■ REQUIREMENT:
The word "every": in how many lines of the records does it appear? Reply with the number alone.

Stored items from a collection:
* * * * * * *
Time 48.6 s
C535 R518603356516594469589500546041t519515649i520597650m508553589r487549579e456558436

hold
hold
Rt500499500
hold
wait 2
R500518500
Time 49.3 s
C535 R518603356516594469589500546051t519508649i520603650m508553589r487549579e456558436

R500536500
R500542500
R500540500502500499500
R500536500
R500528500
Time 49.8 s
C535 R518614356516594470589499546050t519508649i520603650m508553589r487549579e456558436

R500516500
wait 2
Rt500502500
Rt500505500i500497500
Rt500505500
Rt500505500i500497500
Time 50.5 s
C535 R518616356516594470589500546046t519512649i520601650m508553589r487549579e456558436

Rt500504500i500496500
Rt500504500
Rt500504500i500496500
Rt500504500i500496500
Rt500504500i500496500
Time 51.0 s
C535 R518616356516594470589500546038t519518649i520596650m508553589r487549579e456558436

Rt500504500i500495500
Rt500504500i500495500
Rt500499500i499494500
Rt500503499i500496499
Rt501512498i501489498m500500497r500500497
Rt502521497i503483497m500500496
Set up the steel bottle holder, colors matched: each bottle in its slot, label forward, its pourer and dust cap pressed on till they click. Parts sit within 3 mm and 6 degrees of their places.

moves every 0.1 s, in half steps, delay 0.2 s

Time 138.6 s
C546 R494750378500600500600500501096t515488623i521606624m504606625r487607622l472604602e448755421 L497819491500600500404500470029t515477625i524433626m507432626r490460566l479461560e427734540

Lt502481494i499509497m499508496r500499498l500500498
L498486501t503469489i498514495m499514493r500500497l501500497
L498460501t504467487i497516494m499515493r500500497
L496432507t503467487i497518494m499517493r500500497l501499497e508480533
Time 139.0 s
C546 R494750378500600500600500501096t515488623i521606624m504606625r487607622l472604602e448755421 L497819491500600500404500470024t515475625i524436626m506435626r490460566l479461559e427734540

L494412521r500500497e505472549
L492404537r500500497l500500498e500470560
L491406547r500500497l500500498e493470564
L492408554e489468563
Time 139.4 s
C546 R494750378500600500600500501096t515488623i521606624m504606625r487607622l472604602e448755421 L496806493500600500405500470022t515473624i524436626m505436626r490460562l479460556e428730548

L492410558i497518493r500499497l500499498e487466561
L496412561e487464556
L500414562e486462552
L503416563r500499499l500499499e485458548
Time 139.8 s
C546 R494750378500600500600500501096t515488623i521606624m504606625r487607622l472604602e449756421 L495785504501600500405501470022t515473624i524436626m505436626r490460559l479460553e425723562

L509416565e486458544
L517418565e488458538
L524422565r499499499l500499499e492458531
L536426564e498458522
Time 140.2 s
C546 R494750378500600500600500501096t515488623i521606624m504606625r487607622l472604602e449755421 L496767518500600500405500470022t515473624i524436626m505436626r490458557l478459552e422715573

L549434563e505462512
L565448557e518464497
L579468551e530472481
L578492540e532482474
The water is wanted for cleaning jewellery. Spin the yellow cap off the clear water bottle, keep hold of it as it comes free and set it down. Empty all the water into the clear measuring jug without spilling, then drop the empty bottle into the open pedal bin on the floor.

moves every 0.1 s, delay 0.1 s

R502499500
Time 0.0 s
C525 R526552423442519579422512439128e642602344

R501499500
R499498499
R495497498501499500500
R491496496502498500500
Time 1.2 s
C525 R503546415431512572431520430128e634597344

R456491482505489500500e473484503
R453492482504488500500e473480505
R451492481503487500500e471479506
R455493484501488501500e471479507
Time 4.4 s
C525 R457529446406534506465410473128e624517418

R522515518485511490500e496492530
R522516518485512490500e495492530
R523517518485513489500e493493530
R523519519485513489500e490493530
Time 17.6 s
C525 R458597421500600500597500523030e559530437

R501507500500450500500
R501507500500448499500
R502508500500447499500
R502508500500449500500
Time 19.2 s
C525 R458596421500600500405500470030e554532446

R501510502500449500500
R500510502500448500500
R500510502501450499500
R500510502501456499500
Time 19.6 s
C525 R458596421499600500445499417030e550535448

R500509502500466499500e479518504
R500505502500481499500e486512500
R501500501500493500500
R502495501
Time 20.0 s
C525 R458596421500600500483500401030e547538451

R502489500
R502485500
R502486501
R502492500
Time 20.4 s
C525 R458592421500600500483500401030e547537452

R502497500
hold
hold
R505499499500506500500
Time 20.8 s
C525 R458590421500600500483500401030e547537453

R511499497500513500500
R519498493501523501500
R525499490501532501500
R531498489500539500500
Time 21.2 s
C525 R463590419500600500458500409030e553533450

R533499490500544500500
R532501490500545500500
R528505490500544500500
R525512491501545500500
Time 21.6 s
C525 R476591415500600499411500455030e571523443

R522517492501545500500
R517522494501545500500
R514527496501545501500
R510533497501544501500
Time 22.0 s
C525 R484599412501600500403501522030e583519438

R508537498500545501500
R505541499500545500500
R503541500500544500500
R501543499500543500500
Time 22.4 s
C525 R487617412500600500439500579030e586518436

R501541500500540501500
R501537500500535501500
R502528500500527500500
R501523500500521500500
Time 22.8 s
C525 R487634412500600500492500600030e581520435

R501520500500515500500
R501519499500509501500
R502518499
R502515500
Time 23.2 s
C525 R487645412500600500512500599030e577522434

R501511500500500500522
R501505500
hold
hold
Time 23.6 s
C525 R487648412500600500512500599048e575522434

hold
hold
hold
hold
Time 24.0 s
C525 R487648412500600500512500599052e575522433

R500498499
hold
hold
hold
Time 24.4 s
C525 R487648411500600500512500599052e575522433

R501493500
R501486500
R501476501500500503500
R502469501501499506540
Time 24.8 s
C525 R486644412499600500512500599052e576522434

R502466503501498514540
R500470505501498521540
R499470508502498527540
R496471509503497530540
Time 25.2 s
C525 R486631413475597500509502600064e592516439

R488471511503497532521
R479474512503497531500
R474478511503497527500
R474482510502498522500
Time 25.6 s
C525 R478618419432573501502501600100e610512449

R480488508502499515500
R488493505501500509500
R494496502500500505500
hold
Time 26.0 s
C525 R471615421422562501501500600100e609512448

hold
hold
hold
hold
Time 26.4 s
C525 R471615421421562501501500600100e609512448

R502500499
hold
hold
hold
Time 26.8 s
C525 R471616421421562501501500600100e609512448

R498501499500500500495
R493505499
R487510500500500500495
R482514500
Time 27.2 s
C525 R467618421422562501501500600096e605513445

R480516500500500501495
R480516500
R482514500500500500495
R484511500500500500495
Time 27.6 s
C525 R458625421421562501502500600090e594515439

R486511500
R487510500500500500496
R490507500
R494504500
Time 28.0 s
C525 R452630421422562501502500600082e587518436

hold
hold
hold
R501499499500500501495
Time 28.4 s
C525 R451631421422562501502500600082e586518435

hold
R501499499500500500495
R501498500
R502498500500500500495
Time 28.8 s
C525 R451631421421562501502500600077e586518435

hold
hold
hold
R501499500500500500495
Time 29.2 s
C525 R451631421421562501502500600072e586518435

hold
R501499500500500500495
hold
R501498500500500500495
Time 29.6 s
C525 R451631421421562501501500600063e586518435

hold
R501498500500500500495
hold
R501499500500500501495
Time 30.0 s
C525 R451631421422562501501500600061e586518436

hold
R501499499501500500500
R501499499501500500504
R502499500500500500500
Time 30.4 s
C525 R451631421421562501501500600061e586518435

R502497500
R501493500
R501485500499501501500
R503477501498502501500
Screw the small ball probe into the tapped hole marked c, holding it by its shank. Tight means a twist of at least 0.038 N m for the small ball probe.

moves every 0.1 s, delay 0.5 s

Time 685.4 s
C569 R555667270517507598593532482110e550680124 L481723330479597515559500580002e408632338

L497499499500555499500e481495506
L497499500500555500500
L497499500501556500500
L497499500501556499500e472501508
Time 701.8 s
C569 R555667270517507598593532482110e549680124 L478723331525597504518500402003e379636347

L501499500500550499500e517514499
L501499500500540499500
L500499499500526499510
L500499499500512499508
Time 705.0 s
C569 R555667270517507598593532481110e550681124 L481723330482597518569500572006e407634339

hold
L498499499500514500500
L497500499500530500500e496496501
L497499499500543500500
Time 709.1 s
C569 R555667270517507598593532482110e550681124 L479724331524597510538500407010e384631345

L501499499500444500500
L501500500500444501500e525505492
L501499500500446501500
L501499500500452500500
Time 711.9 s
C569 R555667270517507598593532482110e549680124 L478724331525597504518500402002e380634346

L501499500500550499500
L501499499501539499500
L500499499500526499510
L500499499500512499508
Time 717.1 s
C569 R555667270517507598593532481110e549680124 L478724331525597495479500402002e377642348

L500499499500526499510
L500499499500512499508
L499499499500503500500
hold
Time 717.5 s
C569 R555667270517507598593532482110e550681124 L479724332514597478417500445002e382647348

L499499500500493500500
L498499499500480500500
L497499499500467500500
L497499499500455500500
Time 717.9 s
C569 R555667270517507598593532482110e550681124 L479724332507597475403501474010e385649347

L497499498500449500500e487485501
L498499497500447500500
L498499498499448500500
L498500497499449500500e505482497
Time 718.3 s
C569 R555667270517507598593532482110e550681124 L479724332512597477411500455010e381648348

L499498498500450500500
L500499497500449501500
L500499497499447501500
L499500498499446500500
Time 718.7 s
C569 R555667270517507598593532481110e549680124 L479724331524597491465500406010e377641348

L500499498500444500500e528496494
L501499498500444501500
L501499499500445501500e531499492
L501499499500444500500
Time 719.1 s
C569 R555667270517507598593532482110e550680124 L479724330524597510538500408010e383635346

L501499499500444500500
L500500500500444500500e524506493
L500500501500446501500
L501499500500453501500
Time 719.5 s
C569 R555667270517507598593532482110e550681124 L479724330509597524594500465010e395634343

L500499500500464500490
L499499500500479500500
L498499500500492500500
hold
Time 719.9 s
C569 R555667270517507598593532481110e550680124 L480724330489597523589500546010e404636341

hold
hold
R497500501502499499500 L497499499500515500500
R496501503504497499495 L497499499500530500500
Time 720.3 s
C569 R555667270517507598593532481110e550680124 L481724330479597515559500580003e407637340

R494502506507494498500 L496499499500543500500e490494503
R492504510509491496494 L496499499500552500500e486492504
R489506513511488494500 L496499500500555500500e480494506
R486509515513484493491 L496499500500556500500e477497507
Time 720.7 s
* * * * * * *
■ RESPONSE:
3